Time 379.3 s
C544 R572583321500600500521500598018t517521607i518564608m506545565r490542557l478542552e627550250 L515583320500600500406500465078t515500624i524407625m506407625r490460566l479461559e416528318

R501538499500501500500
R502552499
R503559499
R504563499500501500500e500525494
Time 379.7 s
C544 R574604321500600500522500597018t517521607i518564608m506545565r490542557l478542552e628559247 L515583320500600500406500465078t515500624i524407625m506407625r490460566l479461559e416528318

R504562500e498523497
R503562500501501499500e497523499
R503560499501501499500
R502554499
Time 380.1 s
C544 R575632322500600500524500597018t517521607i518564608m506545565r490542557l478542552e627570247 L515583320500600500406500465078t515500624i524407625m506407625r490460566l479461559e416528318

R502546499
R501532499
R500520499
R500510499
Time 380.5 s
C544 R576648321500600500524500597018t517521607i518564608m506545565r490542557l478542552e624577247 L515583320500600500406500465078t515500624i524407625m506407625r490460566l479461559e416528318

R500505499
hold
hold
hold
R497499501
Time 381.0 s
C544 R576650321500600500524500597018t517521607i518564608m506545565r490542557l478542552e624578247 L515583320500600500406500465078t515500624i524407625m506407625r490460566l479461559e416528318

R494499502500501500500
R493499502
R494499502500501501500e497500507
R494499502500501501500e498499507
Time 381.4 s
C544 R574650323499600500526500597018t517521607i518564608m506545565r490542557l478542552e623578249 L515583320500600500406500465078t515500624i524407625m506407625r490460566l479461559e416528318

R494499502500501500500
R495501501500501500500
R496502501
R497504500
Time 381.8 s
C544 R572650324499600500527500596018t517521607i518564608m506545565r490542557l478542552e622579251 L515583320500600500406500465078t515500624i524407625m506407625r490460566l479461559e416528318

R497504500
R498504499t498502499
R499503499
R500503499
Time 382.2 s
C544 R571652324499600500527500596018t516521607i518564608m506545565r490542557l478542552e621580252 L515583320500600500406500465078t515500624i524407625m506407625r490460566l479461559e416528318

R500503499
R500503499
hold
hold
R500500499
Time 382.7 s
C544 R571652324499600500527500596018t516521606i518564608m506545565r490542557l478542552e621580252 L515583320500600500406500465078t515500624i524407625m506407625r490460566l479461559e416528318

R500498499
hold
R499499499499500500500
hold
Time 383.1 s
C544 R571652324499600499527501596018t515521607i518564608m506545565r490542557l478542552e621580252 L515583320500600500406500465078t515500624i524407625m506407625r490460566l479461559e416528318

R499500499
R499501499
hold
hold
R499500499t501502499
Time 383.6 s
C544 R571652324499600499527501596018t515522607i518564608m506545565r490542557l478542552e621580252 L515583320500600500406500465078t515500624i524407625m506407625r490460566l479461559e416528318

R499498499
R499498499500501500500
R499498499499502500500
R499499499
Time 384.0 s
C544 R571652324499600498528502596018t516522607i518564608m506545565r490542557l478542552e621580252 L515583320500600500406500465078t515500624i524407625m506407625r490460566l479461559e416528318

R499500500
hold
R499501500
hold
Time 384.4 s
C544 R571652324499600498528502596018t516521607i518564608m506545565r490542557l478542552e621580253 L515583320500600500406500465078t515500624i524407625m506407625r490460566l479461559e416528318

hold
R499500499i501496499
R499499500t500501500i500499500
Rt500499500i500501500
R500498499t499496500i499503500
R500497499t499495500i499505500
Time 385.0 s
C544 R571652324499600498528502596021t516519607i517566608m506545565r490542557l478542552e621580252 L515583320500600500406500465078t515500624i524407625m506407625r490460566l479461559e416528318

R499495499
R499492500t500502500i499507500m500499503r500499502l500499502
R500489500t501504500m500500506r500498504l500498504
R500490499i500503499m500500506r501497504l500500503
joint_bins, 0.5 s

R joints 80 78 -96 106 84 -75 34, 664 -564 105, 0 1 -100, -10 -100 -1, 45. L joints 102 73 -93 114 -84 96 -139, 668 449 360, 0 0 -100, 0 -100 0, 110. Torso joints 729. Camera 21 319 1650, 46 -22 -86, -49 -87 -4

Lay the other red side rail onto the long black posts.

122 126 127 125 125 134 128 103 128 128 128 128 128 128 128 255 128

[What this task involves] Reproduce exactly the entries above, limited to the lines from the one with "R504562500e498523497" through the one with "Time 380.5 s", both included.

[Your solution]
R504562500e498523497
R503562500501501499500e497523499
R503560499501501499500
R502554499
Time 380.1 s
C544 R575632322500600500524500597018t517521607i518564608m506545565r490542557l478542552e627570247 L515583320500600500406500465078t515500624i524407625m506407625r490460566l479461559e416528318

R502546499
R501532499
R500520499
R500510499
Time 380.5 s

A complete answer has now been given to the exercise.